"I thus think that this standard establishes that, above all, human beings shall not be used as the means to an end."
I disagree AGAIN, dpgredsox (though I'll have the common courtesy not to call you "dumber than dirt"...courtesy not everyone here shares, as we can all see...)
You view morality dogmatically and in a very Kantian sort of way.
I view it half Nietzschean--ie, fuck morality--and half-Utilitarian, ie...again...Spock?
"The needs of the many outweigh the needs of the few, or the one."
Thanks, Spock. :)
Human beings CAN be used as a means and SHOULD be used to a means if the ends will justify those means AND--and here's the caveat before a whole truckload of "HITLER was OK with the ends justifying the means too! *GASP!*" vitriol comes my way--those means are agreed upon as valid in a society BEFORE their use.
That is, it is IMMORAL for Hitler to suddenly pop up and decide that genocide is justied, as obviously this was not something the majority of Germany people agreed to; even if we allow for many being Anti-Semetic, hardly ANY Germans, or people of aNY nationality, for that matter, would consider genocide a fair trade practice as a matter of course for the government to use as it felt was needed.

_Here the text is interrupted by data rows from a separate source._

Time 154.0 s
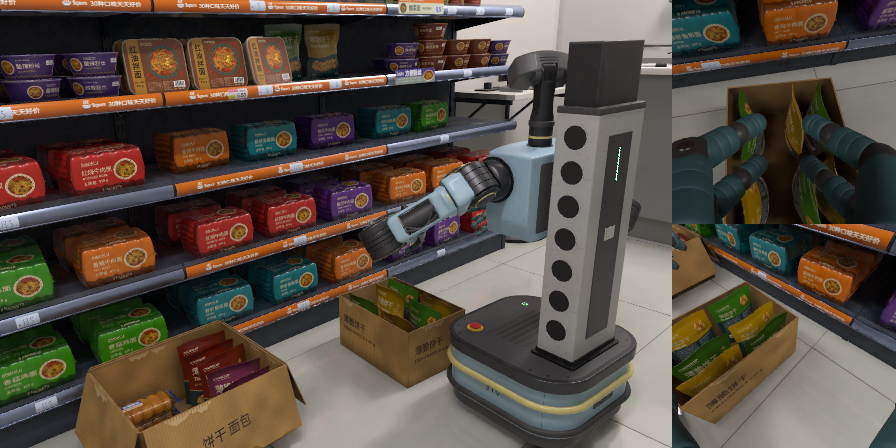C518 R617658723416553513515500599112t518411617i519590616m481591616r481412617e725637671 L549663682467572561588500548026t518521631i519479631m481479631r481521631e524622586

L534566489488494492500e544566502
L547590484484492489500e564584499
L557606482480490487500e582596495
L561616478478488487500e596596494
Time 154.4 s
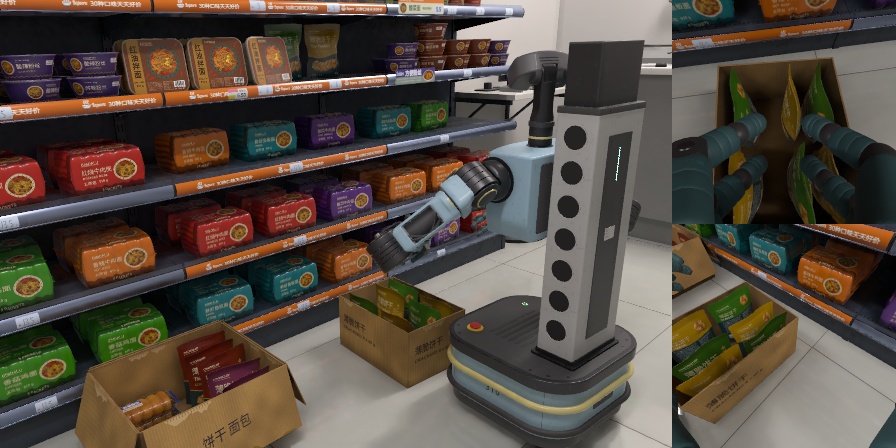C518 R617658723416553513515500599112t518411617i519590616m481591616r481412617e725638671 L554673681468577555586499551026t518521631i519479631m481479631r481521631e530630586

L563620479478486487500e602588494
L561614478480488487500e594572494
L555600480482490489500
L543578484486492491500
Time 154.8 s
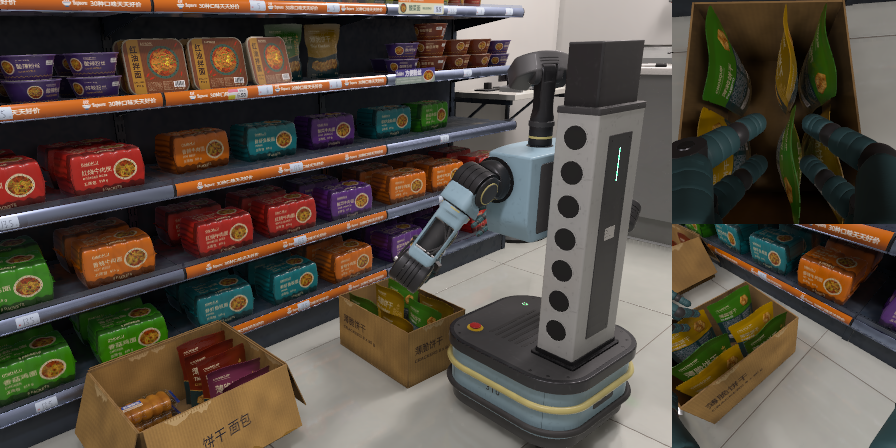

In short, the German people may have signed up for Anti-Semetic treatment of Jews in Hitler's era; the did NOT sign up for their tax marcs to go towards immoral and illogical use in the Holocaust.
NOW.
WE DO live in a government where MOST of us would say "Yes, if there is a terrorist and you have reason to suspect he'll harm ME, or people I might care about, or even just fellow Americans, YES, go ahead and use force if necessary, but remove this threat."
You can debate if this is a GOOD view we should have as a people, but nevertheless, most people WOULD be OK with the above scenario, especially in a post-9/11 USA.
So, I would say in the USA, as we've given the government popular consent to do so, they CAN use people as a means to an end until 1. They exceed the consent the majority gives or 2. They use this power in such a manner as to commit a harm greater than the one they are trying to prevent.
Case in point HERE:
The Japanese-American Internment Camps during WWII.
POPULAR CONSENT ALLOWED for FDR to create these...
But the Constitution AND basic human decency and logic went against this...
And the net gain was next to nothing, while the net loss was immense in trauma and arguably the greatest black mark on America's record in the 20th Century.
The ends did NOT justify the means, even though the means were given by popular consent, ergo, this was not a good move and was wrong.
Understandable, perhaps, givent eh great amount of pulbic anger and panic after Pearl harbor, but wrong nonetheless, FDR's worst decision by far, one of only two great black marks--the other being the court-packing scandal--on the record of the greatest President of the 20th century and, in my view, the best Democratic President and tied with Lincoln for Best President Ever honors.
So.
I do agree that every human lfie has some value.
I DISAGREE with your assertion that this means that said value is untouchable.
I assert that it is perfectly morally-permissable to take one value over another.
It makes logical sense to take 20 million lives over 1.
Hence, it makes logical and moral sense to me to murder Hitler to save the others.
Your assertion that Hitler is a "special" instance because it was a war and that makes him "fair game" doens't work, in my opinion--
Terror cells ARE actively set against the USA, and while I'm not about to say we should plan a decade-long invasion of the Middle East and invade the wrong country and spend billions of dollar there while our own economy hits the skids...
I DO think we can consider terrorists as being actively at war with America.
As such, a terror agent IS a permissable assassination target.